Strutz: Aussagen Haiders - vornehme Zurückhaltung

ÖVP liegt mit SPÖ schon im Faulbett der Großen Koalition

Klagenfurt, 2002-10-31 (fpd) Die heutige Kritik von ÖVP-Klubobmann Andreas Kohl an Landeshauptmann Jörg Haider wird heute vom freiheitlichen Landesparteiobmann Martin Strutz zurückgewiesen. "Gegen das, was Bundeskanzler Schüssel gegenüber der FPÖ inszeniert hat, nämlich einen glatten Koalitionsbruch ohne vorherige Rücksprache mit seinem Vertragspartner und gegen jene Aussagen die ÖVP-Landeshauptleute der FPÖ in den vergangenen Wochen ausrichteten, sind die Worte des Kärntner Landeshauptmannes in den aktuellen Interviews von vornehmer Zurückhaltung geprägt", sagte Strutz.

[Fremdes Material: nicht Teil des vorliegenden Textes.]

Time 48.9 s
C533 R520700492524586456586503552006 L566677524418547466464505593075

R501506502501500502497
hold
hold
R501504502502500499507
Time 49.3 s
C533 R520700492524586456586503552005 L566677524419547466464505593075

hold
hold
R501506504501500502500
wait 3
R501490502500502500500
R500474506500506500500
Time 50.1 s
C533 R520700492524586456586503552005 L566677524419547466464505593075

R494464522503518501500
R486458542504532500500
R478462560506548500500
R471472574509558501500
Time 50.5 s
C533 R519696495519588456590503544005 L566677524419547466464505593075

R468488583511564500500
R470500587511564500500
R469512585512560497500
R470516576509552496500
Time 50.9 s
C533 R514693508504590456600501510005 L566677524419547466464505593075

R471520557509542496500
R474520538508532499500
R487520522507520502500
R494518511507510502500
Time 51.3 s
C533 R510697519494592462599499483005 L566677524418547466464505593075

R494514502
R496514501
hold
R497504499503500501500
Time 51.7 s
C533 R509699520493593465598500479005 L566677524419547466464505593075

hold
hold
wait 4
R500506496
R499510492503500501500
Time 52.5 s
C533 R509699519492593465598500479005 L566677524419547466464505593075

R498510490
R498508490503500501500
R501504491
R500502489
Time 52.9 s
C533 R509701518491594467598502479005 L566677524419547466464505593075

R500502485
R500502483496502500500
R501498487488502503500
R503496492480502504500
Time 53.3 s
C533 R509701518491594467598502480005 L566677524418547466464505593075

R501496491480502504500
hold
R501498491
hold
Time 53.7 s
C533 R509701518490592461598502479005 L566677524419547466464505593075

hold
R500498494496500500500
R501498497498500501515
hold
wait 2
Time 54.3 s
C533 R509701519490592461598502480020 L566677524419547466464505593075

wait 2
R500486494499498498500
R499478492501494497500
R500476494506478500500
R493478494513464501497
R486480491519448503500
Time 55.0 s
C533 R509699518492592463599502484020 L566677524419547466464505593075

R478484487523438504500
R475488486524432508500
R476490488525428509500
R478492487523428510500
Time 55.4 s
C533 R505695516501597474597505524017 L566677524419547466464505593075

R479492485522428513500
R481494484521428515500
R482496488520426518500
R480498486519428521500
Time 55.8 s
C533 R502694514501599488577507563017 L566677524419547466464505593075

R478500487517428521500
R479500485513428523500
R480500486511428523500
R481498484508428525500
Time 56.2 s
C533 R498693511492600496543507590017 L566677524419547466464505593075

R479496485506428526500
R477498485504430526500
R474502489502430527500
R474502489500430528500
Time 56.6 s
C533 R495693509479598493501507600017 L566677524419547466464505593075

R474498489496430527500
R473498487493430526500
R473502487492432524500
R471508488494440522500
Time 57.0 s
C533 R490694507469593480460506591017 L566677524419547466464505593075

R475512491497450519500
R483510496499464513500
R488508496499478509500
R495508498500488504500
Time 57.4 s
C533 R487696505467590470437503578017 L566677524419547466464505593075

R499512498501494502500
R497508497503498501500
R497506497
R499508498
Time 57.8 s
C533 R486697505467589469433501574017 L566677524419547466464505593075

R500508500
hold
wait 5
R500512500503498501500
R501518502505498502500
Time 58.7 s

Viele der Dinge, die hinter den Kulissen von der ÖVP gegen die Freiheitlichen inszeniert wurden, könne man gar nicht der Öffentlichkeit preisgeben, da man sich einen fairen Wahlkampf verpflichtet fühle. Mit den wilden Attacken Kohls auf Landeshauptmann Haider werde aber von Tag zu Tag deutlicher, dass die ÖVP schon längst wieder an einer Großen Koalition mit den Sozialdemokraten bastle. "Die ÖVP schickt sich an, sich schon wieder ins bequeme Faulbett der rot-schwarzen Koalition zu legen, um ungestört Posten, Macht und Privilegien in Österreich aufteilen zu können. Mit der FPÖ war dies nicht so leicht möglich und deshalb hat man zunächst versucht sich eine willfährige FPÖ auch in Sachfragen zu formen. Nachdem dies nicht geglückt ist, hat Schüssel eiskalt einseitig die Koalition gebrochen und ist in Neuwahlen geflüchtet. Den Österreicherinnen und Österreichern muss klar sein, dass nur eine starke FPÖ einen Rückfall in die alte rot-schwarze Proporzherrschaft mit all den negativen Auswirkungen des Schuldenmachens, der Privilegienwirtschaft und der Skandale verhindern kann", erklärte der freiheitliche Landesparteiobmann.